Making Your Workplace LGBTQ+ Inclusive

  • 01/02/2022
  • Giorgia Alessandrini
  • 5 mins read

In honour of pride month, we’ve put together the top ways to make your workplace LGBTQ+ inclusive. Don’t forget: these tips are important year round so don’t delay putting them into practice!

Creating an inclusive workplace has lasting benefits not only to your employee wellbeing but to your bottom line too. By making a conscious effort to include your LGBTQ+ colleagues and friends at work, you’re supporting the fight to create safety and an environment where everyone can thrive.

Find out more about the benefits of embedding mentoring in your diversity and inclusion initiatives with Guider

Pride Month in the UK

2022 marked 50 years of Pride in the UK. To celebrate many organisations looked back at the history of Pride over the last 50 years and forward to what we want to achieve in the next 50 years. The visibility of Pride and the communities formed is so important in providing supporting for people across the world.

LGBTQ+ people often interact within their school, family, and workplace environments without getting the comprehension and the feeling of belonging they need in order to experience psychological safety in society. Anyone who is excluded of such a basic necessity over time will have to surmount more obstacles to be their true self fully.

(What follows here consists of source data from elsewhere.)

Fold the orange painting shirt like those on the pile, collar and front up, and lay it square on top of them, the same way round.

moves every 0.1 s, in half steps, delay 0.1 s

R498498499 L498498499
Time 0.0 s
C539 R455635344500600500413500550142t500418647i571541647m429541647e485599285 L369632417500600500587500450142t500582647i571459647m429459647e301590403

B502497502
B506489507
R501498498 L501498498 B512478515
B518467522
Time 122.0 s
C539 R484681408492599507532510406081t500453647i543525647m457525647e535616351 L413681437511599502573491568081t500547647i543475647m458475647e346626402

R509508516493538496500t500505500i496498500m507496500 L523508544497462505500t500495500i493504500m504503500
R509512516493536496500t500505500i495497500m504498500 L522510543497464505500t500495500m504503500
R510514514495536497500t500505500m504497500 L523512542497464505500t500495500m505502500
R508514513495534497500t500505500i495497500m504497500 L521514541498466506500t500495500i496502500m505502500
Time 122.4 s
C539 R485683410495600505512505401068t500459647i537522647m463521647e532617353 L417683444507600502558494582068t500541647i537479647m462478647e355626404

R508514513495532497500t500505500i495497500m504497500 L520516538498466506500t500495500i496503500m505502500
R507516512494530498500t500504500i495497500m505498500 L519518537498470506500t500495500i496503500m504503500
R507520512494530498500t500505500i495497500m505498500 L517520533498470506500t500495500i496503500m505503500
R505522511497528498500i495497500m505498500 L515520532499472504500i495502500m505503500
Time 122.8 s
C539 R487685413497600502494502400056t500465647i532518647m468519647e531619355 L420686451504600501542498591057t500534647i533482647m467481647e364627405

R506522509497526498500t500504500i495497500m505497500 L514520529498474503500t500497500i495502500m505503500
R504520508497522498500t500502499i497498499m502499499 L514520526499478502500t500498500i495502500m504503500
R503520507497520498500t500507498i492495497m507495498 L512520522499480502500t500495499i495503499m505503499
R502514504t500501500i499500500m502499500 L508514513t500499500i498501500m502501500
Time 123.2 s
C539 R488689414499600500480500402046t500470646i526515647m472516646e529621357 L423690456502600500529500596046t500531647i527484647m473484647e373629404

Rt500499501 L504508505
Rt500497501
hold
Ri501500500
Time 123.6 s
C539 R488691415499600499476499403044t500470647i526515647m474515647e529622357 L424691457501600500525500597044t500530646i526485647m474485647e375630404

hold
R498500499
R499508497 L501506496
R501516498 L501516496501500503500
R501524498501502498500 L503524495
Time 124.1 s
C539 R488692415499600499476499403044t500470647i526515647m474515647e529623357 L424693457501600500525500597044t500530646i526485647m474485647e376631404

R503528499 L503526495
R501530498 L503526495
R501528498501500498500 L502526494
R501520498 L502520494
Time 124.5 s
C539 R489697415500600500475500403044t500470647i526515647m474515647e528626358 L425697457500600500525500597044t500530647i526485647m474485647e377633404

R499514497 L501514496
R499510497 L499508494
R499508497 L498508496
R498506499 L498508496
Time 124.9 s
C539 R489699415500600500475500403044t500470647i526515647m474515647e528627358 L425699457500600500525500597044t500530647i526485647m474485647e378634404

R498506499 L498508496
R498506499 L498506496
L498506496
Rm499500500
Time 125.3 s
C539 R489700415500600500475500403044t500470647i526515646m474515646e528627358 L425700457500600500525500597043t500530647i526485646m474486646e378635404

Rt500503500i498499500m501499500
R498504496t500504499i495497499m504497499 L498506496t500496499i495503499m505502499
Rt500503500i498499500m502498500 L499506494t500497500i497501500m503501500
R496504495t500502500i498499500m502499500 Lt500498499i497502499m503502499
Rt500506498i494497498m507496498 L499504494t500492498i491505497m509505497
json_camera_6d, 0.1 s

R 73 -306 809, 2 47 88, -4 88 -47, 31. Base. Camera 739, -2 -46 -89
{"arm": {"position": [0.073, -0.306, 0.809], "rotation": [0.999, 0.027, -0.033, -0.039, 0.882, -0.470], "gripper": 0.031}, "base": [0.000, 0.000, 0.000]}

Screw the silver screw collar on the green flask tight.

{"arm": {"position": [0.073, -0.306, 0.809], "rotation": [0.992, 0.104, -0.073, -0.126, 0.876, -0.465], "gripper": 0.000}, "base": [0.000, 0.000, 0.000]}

A loving and supportive community helps mental health, and allows individuals to recover and continue to grow into the person they are.

We’ve put together five simple ways businesses and everyone in the workplace can make LGBTQ+ people feel included, not only for Pride month but every month of the year!

1. Assert and Ask

If an LGBTQ+ person shares with you a personal part of their identity, an employer or mentor should respect and confirm their identity if referring to them by using their correct name, pronouns, honorifics and gendered or non-gendered words.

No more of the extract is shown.